Efficiency gains in training and execution
Compared to RL-based methods like GIGPO, which can require hundreds of training iterations, EAGLET achieved better or comparable results with about one eighth of the training effort.
This efficiency also applies to execution: agents using EAGLET typically require fewer steps to complete tasks. This reduces estimating time and cost calculations in production scenarios.
No public code—yet
As of the version submitted to arXiv, the authors have not released an open-source implementation of EAGLET. It is unclear when or under what license the code will be released, or how it will be maintained, which may limit the near-term usefulness of the framework for enterprise deployments.
VentureBeat has reached out to the authors to clarify these points and will update this piece when we respond.
Enterprise deployment questions remain
While Planner is described as plug-and-play, it is unclear whether EAGLET can be easily integrated into popular enterprise agent frameworks like Langchain or Autogen, or whether it requires a custom stack to support planning-execution separation.

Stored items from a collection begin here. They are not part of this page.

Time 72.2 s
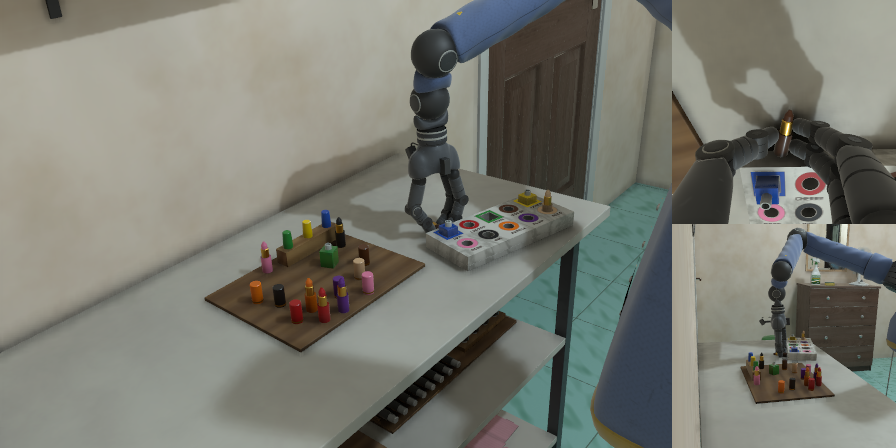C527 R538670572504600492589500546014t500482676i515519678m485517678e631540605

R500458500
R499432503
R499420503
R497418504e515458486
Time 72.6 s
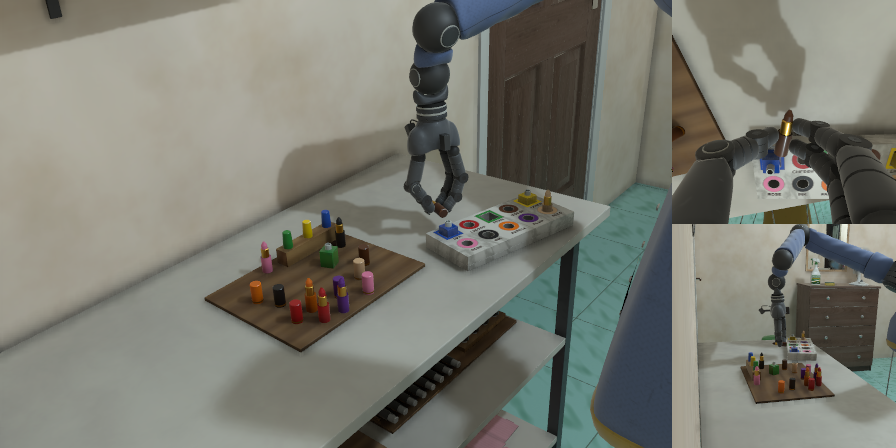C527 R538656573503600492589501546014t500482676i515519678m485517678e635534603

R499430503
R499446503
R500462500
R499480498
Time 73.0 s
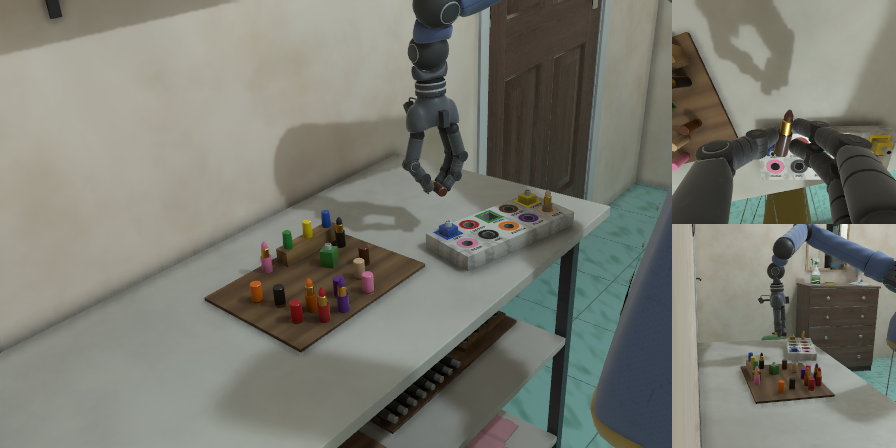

Similarly, the training setup takes advantage of multiple execution agents, which may be difficult to replicate in an enterprise environment with limited model access. VentureBeat asked researchers whether the homegrown consensus filtering method could be adapted for teams that have only one executor model or access to limited compute resources.
The authors of EAGLET report success across model types and sizes, but it is not yet known what the minimum viable model scale is for practical deployment. For example, can enterprise teams effectively use Planner with a sub-10b parameter open model in latency-sensitive environments? Additionally, the framework may provide industry-specific value in domains such as customer support or IT automation, but it remains to be seen how easily the planner can be fine-tuned or adapted for such verticals.
Real time vs pre-made planning
Another open question is how EAGLET is best deployed in practice. Should the planner work in real time with executors within a loop, or is it better to use it offline to pre-generate global plans for known task types? Each approach has implications for latency, cost, and operational complexity. VentureBeat posed this question to writers and will report on any insights that emerge.
Strategic Tradeoffs for Enterprise Teams
For technology leaders in medium to large enterprises, EAGLET LLM offers a compelling proof of concept for improving the reliability and efficiency of agents. But without public tooling or implementation guidelines, the framework still presents a build-versus-wait decision. Enterprises must weigh the potential gains in performance and efficiency against the cost of reproducing or approximating the training process in-house.
Potential use cases in enterprise settings
For enterprises developing agentic AI systems – especially in environments requiring phased planning, such as IT automation, customer support, or online interactions – EAGLET provides a template for how to incorporate planning without retraining. Its efficient training methodology as well as the ability to direct both open- and closed-source models may make it an attractive starting point for teams looking to improve agent performance with minimal overhead.